Markets for Federal Water: Subsidies, Property Rights, and the Bureau of Reclamation

By Richard W. Wahl | Go to book overview

8
Water Transfer Possibilities Involving the Central Arizona Project

The Central Arizona Project (CAP) was designed to carry water from the Colorado River more than 200 miles to the cities of Phoenix and Tucson, as well as to about seventy other municipalities; twenty irrigation districts; and twelve Indian tribes. The Secretary of the Interior, who has general jurisdiction over water allocation on the Colorado River, was given specific responsibility for determining the allocation of CAP water among these entities. Naturally, their water demands are likely to change over time; however, the CAP contracts with the Bureau of Reclamation are poorly suited to transferring allocated water among contractors. This chapter explores the problem and recommends changes in the present contract provisions that would facilitate such water transfers.


History of the Central Arizona Project

Of the 7.5 million acre-feet of Colorado River water allocated to the Lower Basin by the Colorado River Compact, the Boulder Canyon Act of 1928 allocated 2.8 million acre-feet to Arizona, 4.4 million acre-feet to California, and 0.3 million acre-feet to Nevada.

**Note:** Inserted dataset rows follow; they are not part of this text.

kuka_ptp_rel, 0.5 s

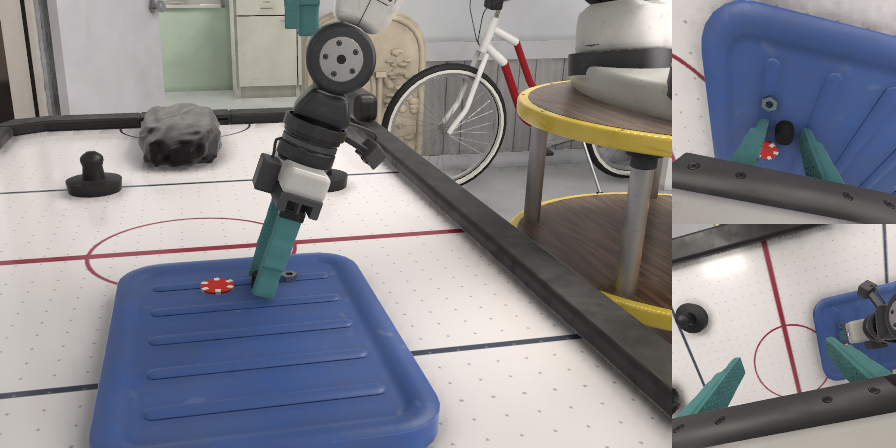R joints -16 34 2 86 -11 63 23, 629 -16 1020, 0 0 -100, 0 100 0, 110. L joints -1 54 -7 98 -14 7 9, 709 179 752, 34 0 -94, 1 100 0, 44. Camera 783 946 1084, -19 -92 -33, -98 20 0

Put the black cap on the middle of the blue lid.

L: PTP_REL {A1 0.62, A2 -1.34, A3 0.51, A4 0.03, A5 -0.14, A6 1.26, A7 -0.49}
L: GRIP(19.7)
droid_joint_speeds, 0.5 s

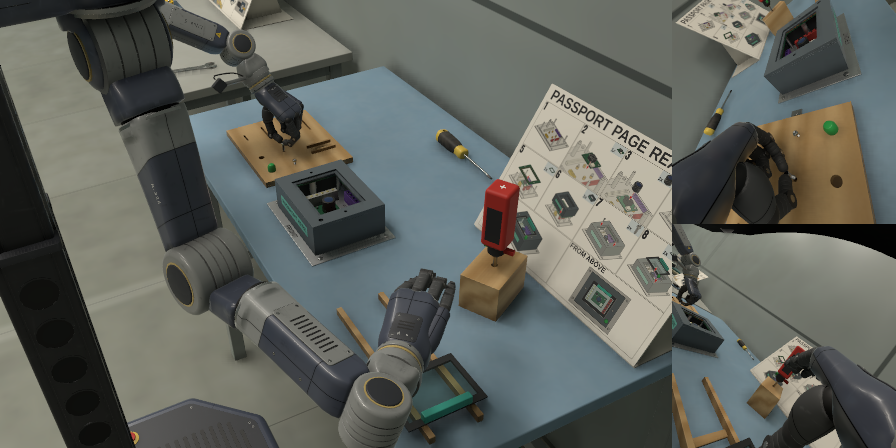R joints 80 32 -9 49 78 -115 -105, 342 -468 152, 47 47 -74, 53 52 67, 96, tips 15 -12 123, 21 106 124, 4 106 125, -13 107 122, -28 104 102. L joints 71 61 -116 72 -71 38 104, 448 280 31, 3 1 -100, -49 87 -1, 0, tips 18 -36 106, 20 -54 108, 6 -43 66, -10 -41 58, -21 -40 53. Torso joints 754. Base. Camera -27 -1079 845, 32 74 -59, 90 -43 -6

However, Arizona had no practical means to divert much of its share except for some diversions to low-lying lands along the Colorado River in the Yuma

____________________
This chapter is based on a discussion paper entitled "The Possibility of Voluntary Market Transfer of Central Arizona Project Water," prepared by Robert W. Johnson of the Bureau of Reclamation for the Office of Policy Analysis, U.S. Department of the Interior ( August 1986).